Inanna returns to earth in search of someone to substitute for her. All the way to the palace, her people weep and mourn her absence and the earth has begun to decay. All except her husband Dumuzi who sits on her throne dressed as a king and playing the flute. When Inanna sees this, she chooses Dumuzi to live in the Underworld as his punishment, but his compassionate sister volunteers to serve his sentence for six months of every year. Inanna is moved by this gesture of true love and compassion, and so brother and sister serve equally. In this way, the cycle of life begins again each spring when Dumuzi returns to join Inanna, the king and queen wedded to the earth. Inanna has united in herself the upper and lower worlds. Her power and wisdom are greater than ever. She is magnificent.
Notes for Discussion:
- Inanna has lived in the upper world, in the light. She hears the call from her sister who is held in darkness in the Underworld. What do you think inspired her to respond to the call to confront her own darkness?
- She prepares with all her material worldly possessions but they are no good to her in her inner work and world. She must leave them all behind. How does this “stripping” relate to the outer and inner worlds?
- To accomplish her initiation, she must die to her separate self and be united with her ‘sister’, her dark side. She must incorporate her own darkness, her denied feelings, her shadow side. How does Erishkagal represent these hidden characteristics?
- She is aided on her journey by guides and mentors who understand the inner and outer worlds, her humble servant Ninshubur and her wise grandfather Enki, as well as the empathic creatures he sends. What are the feeling qualities that ultimately save Inanna, and how are they similar to the qualities in his sister that eventually save Dumuzi as well?

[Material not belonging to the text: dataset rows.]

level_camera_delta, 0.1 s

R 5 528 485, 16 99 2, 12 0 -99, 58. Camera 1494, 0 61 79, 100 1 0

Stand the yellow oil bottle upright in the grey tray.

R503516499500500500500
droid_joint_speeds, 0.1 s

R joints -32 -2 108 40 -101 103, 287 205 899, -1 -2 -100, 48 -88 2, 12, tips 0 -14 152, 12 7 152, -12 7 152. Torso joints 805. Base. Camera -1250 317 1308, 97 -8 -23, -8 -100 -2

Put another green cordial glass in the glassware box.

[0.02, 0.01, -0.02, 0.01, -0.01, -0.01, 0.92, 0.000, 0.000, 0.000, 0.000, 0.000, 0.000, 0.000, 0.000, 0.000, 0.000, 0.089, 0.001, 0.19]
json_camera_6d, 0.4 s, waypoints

- Erishkagal mourns for her repressed feminine side, as if she has gone into labour, needing to be reborn. How is this labour reflective of the need for transformation?
- When Inanna is restored, she too must suffer some sacrifice. She must send someone she loves, some part of her former self that she is attached to, into darkness so she never forgets this aspect of her consciousness. How does Inanna’s sacrifice maintain the passage between the light and dark that is needed for wholeness?

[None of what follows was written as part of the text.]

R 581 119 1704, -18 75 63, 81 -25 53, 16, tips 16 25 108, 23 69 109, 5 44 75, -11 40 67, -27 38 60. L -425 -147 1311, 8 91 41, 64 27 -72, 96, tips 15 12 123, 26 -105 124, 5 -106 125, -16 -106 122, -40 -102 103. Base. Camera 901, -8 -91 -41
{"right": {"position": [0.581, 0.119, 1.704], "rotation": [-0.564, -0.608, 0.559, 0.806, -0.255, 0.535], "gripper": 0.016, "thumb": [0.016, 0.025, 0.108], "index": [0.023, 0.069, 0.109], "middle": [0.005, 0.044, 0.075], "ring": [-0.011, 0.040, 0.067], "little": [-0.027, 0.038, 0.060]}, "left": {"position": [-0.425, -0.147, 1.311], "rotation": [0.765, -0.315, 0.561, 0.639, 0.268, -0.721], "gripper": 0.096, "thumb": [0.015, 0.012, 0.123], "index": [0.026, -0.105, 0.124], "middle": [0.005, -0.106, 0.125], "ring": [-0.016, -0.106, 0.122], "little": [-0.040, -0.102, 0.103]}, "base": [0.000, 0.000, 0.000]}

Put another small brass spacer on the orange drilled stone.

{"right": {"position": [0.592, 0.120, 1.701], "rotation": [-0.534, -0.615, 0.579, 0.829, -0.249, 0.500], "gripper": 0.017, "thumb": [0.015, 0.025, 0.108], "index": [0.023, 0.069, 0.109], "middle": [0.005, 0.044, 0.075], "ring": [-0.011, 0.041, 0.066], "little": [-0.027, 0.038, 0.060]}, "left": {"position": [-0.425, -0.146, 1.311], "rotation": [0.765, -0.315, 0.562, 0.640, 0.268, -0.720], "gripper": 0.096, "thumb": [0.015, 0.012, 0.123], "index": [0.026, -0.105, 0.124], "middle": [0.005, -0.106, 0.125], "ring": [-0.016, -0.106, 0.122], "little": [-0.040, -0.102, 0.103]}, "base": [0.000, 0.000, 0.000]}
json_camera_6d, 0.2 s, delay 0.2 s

- Dumuzi must also descend as a male and undergo the same initiation as Inanna. He must ‘go to hell’ so that he too may be made whole by finding his lost feminine. How is his compassionate sister reflective of Dumuzi’s own inner feminine?
- By sharing each year, the cycles of sun and moon, harvest and fallow seasons, dark and light, masculine and feminine, are sustained. The king and queen become true partners, wedded to each other, keeping the wasteland at bay. How is this story relevant today? What partnerships are needed to keep our wastelands at bay?